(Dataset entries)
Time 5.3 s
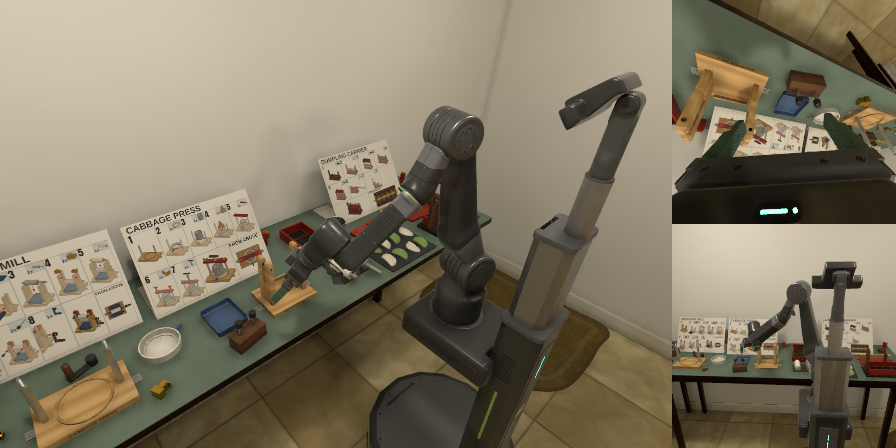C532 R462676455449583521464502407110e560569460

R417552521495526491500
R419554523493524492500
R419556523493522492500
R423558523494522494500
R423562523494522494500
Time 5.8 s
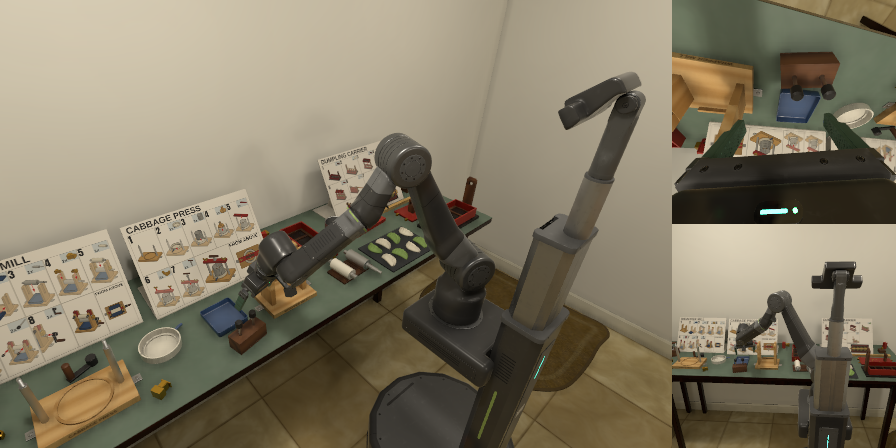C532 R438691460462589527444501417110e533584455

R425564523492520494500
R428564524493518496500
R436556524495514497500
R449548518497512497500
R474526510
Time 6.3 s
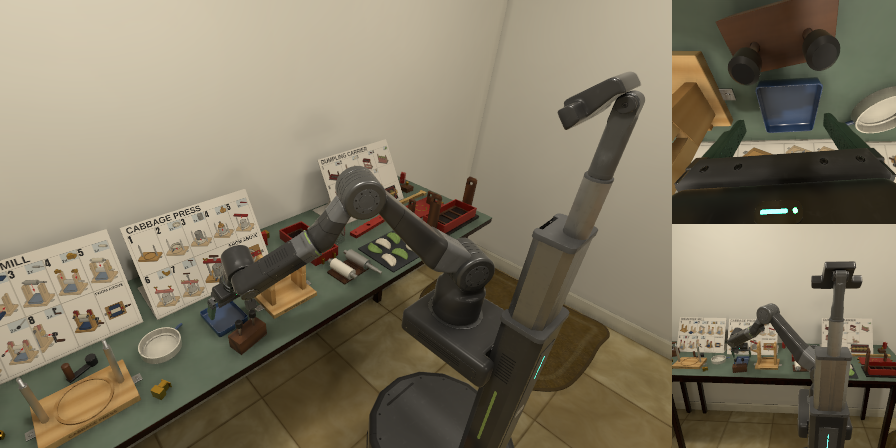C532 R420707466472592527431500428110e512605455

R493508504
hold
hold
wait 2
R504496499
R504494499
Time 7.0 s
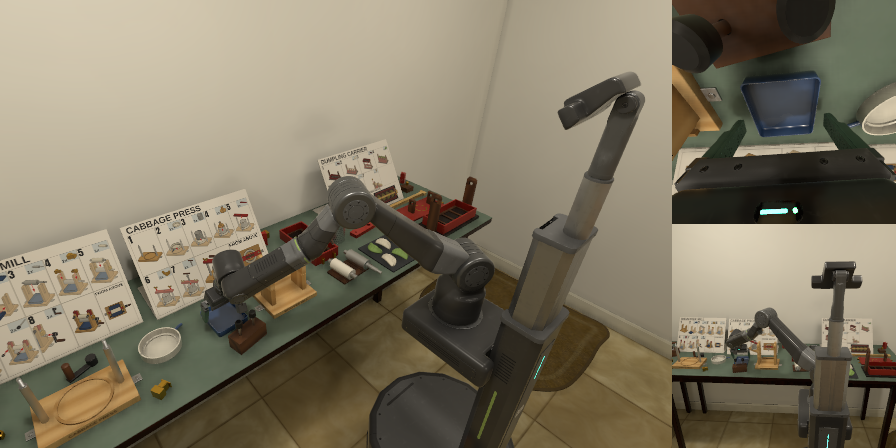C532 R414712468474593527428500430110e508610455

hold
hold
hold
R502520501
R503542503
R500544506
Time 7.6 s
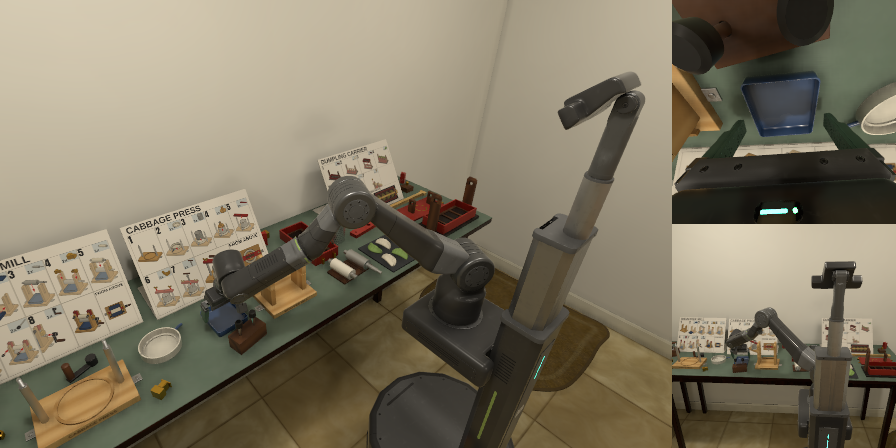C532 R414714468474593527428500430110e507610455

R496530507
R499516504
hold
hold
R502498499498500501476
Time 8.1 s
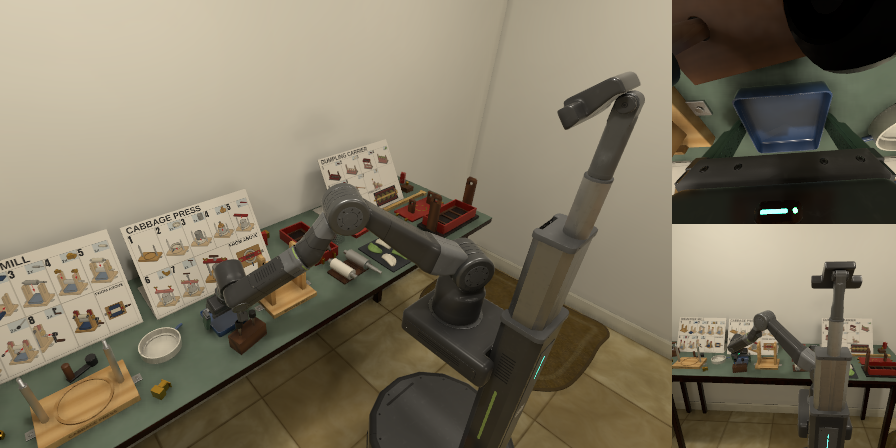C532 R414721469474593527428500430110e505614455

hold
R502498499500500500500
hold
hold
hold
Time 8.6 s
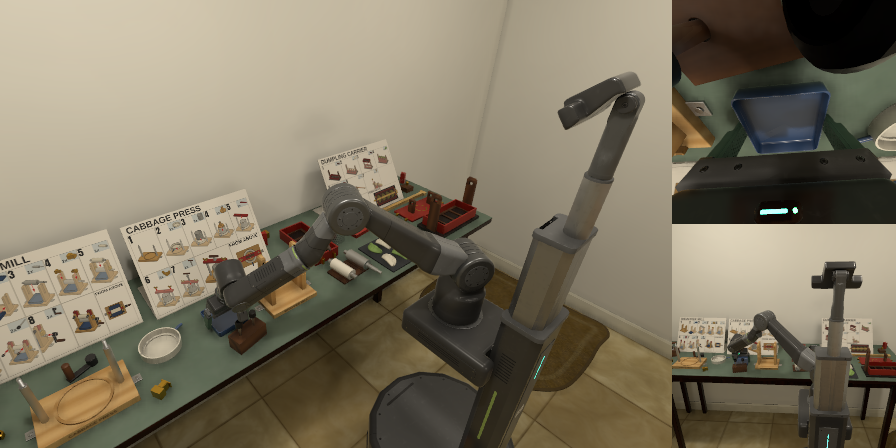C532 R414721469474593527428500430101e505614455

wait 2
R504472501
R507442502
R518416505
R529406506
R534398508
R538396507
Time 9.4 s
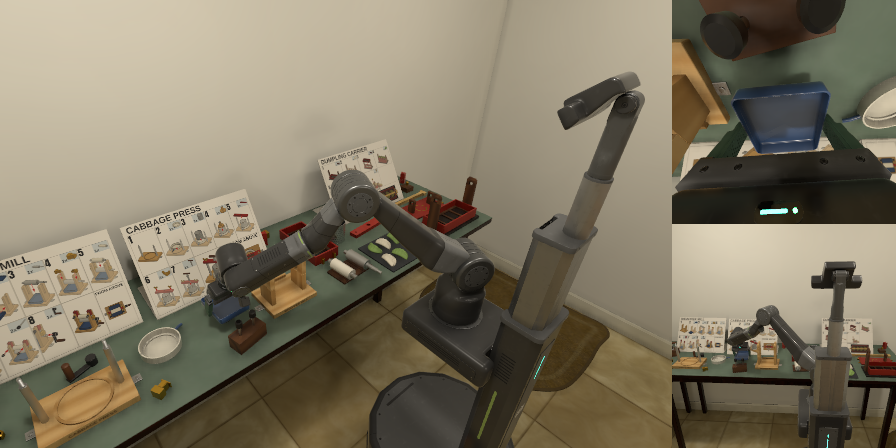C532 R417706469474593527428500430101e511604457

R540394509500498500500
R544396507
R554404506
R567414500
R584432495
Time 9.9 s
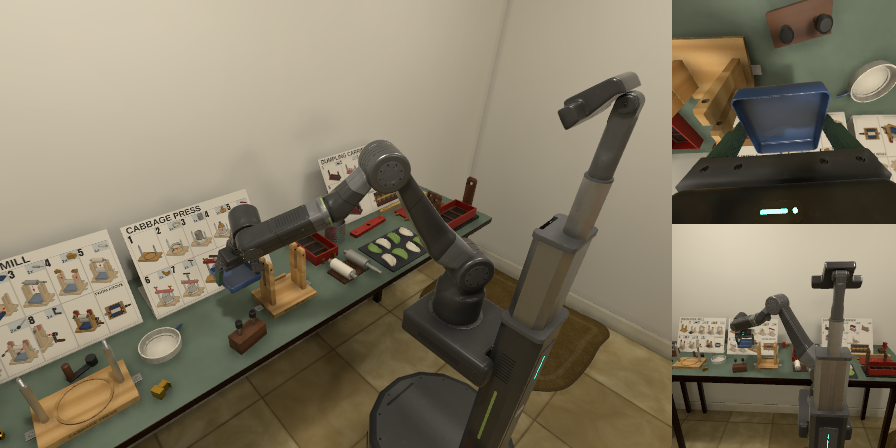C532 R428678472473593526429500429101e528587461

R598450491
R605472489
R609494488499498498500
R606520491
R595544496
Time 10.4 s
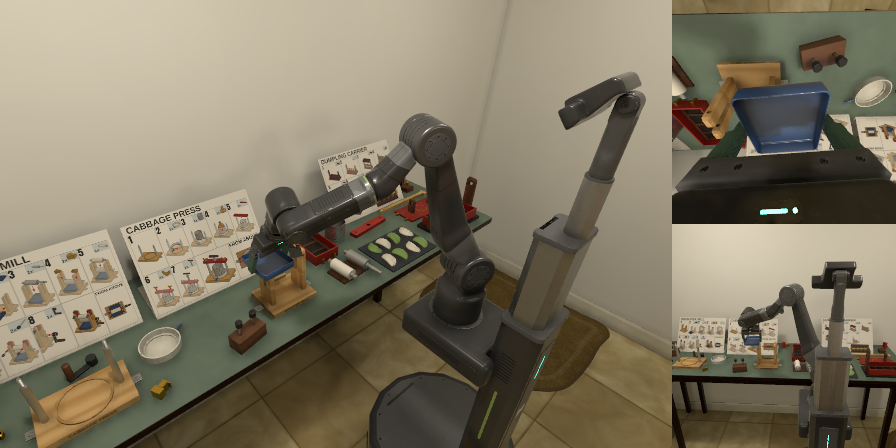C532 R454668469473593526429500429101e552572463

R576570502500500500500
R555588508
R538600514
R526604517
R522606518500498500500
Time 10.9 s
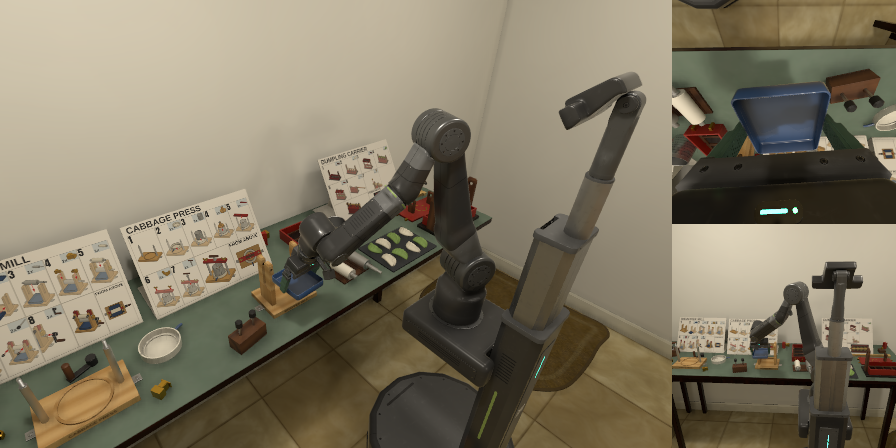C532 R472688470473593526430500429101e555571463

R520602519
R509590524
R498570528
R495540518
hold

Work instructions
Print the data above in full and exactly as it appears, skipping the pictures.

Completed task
Time 5.3 s
C532 R462676455449583521464502407110e560569460

R417552521495526491500
R419554523493524492500
R419556523493522492500
R423558523494522494500
R423562523494522494500
Time 5.8 s
C532 R438691460462589527444501417110e533584455

R425564523492520494500
R428564524493518496500
R436556524495514497500
R449548518497512497500
R474526510
Time 6.3 s
C532 R420707466472592527431500428110e512605455

R493508504
hold
hold
wait 2
R504496499
R504494499
Time 7.0 s
C532 R414712468474593527428500430110e508610455

hold
hold
hold
R502520501
R503542503
R500544506
Time 7.6 s
C532 R414714468474593527428500430110e507610455

R496530507
R499516504
hold
hold
R502498499498500501476
Time 8.1 s
C532 R414721469474593527428500430110e505614455

hold
R502498499500500500500
hold
hold
hold
Time 8.6 s
C532 R414721469474593527428500430101e505614455

wait 2
R504472501
R507442502
R518416505
R529406506
R534398508
R538396507
Time 9.4 s
C532 R417706469474593527428500430101e511604457

R540394509500498500500
R544396507
R554404506
R567414500
R584432495
Time 9.9 s
C532 R428678472473593526429500429101e528587461

R598450491
R605472489
R609494488499498498500
R606520491
R595544496
Time 10.4 s
C532 R454668469473593526429500429101e552572463

R576570502500500500500
R555588508
R538600514
R526604517
R522606518500498500500
Time 10.9 s
C532 R472688470473593526430500429101e555571463

R520602519
R509590524
R498570528
R495540518
hold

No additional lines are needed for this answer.